The purpose of the research was to confirm assumptions and fill existing gaps in science literature about the impact of advertisements directed at children, according to Emond. The team decided to conduct a longitudinal, observational study of 624 preschoolers and conducted their research by having parents closely monitor what television channels their children watched and then record what cereals they gravitated toward.
Keith Drake, an instructor at The Dartmouth Institute who was involved in analyzing the data retrieved while he was a graduate student at Dartmouth, explained that the team looked at whether there was a correlation between exposure to advertising and consumption of cereal within a seven-day period and if earlier exposure affected future intake.
“It begs the question of how early kids are developing their preferences for cereal,” he said.
Their research confirms that there is a direct correlation between targeted advertising and children’s diets, meaning that children who watch more television advertisements for high-sugar cereal consume more of the product, according to Emond. She stressed that the team stayed “unbiased” while conducting these studies, and that they would have reported the results regardless of whether or not they found a correlation.
Emond explained that children were able to obtain the advertised high-sugar cereals through a phenomenon known as “pester power.”

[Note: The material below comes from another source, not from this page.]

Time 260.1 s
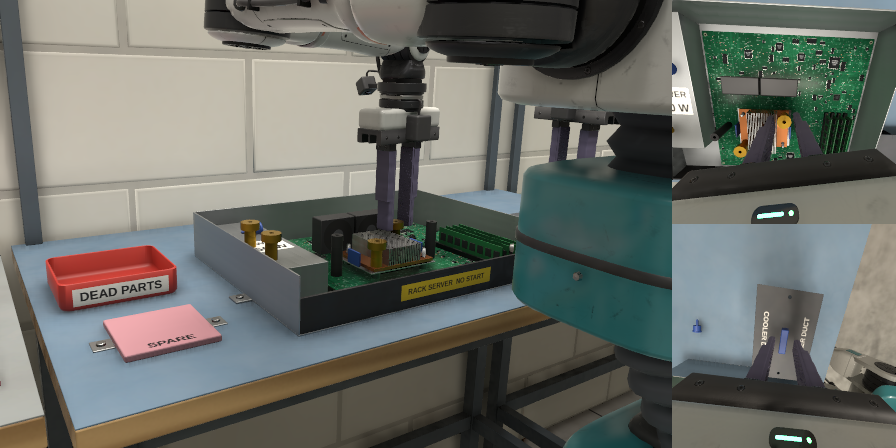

“Especially around the holidays and birthdays, children will pester for products and toys they want,” Emond said. “Similarly, when kids see these advertisements for foods, it does shape what they want and what they request.”
Though child-directed food marketing is not regulated by the government, it is self-regulated by the Children’s Food and Beverage Advertising Initiative, which is managed by the Council of Better Businesses Bureau, Emond said. She said that all 10 cereal companies that the study examined had previously pledged not to target their advertising to children under the age of 6.
Linda Titus, an epidemiologist on the team, added that this promise seems to be an empty one because TV advertisements may be designed to catch children’s attention, regardless of whether companies say they are intentionally targeting a specific younger age group.
“[Children] are watching and are persuading their parents to buy high sugar breakfast cereals,” she said.
Emond believes that these companies are falsely advertising the nutritional quality of their products and that children are the most vulnerable to it. Cereal companies say they are promoting healthy products for kids, but Emond said that these cereals are still fairly high in sugar content, with 9-12 grams per serving.
“Children don’t have the mental and cognitive capacity to critically analyze content. They don’t know what an advertisement or persuasion is,” she said.
In order to begin shifting policy toward healthier food options, there has to be scientific evidence every step of the way, Emond explained.
“The science speaks for itself,” she said. “What happens is advocacy groups pick up on this data and then that helps them promote their policy changes.”
The study began in March of 2014 and ended in 2018 because the team’s National Institutes of Health grant ended. Emond hopes to renew the grant and look at how the children in the study will continue to be affected as they age.